Interview d’Olivier Lannès, guide pour Jeûne et bien être, Naturaliste et Accompagnateur en montagne mais aussi à d’autres heures berger, cueilleur et distillateur de lavande fine …
Olivier, peux-tu nous éclairer sur la lavande ou plutôt les LAVANDES ?
On peut trouver à l’état sauvage en France trois espèces de lavandes ainsi qu’une quatrième espèce très proche, le lavandin. La lavande stéchade Lavandula stoechas est localisée sur les sols acides du pourtour méditerranéen et reste très peu usitée sous forme d’huile essentielle. La lavande aspic Lavandula latifolia est bien reconnaissable à son odeur camphrée, connue des peintres comme Rubens qui l’utilisait comme conservateur des couleurs, elle pousse sur les plateaux calcaires jusqu’à 600 mètres environ. Enfin, la lavande officinale Lavandula angustifolia remplace l’aspic à partir de 600-800 mètres d’altitude et comporte plusieurs noms vernaculaires : officinale, vraie ou « fine », qualificatif qui désigne normalement celle issue du sauvage .

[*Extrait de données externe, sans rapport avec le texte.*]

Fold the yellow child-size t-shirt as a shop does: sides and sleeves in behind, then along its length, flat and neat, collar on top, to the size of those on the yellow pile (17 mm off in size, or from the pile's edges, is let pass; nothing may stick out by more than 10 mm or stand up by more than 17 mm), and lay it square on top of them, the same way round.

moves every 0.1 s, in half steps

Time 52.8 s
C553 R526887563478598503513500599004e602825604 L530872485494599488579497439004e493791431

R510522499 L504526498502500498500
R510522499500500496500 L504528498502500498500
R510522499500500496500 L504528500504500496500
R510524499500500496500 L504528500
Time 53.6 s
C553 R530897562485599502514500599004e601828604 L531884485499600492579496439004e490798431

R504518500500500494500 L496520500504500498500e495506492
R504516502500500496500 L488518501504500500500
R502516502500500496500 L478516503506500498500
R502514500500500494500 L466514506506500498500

En Provence, lorsque l’on quitte les collines sèches pour la montagne (aux environs de 600 mètres d’altitude), l’aspic et la fine se croisent pour donner lieu à un hybride naturel : le Lavandin
Lavandula hybrida . Très productif en huile essentielle, c’est une plante stérile que l’on reproduit par bouturage et qui a finalement supplanté la lavande pour atteindre une production annuelle de 1000 tonnes d’huile essentielle contre à peine 30 tonnes pour la lavande officinale de culture.
Disons qu’en général, l’odeur de lavande connue de tous est en réalité celle du lavandin !
Peux-tu nous en dire plus sur l’histoire de cette culture et de son usage ?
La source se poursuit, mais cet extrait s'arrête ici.